Sehr schön(y). Wenn Du jetzt die Ladezeiten für den Hinweg zusammen rechnest, wo landest Du dann/Tag?
 
Wir haben insgesamt sieben Ladestopps für 1400 km in die Toscana gebraucht. Ladezeit ca. 30 - 35 Minuten pro Stopp. Einer war etwas länger weil wir das Auto vorm Berg vollgeladen haben.
Plus einmal im Hotel vollladen.
 
Danke. Klar, das ihr die Ladepausen mit Pausen kombiniert habt. Also kann man sagen, das bei 1000km gute 2 Stunden plus fürs Laden daufgehen. (+1 muss bestimmt immer dann pinkeln, wenn der Akku grade voll ist)
 
So ungefähr kann man rechnen. Wir waren ja auch ziemlich neugierig darauf wie das funktioniert so weit mit E-Fahrzeug mit Hänger.
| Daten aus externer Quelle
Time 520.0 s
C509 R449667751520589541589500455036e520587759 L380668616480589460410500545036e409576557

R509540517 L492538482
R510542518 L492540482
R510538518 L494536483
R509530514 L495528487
Ich habe es am Ende als ziemlich entspannt empfunden. Wenn man mal von den unnötigen Sorgen wegen der Brennerüberquerung absieht.
 
Hallo Matthias,
schön deine Berichte wieder lesen zu können. 👍🏼
Den ACT hatten wir ja auch letztes Jahr in Angriff genommen, da riefen manche eurer Landschaften Erinnerungen wieder wach.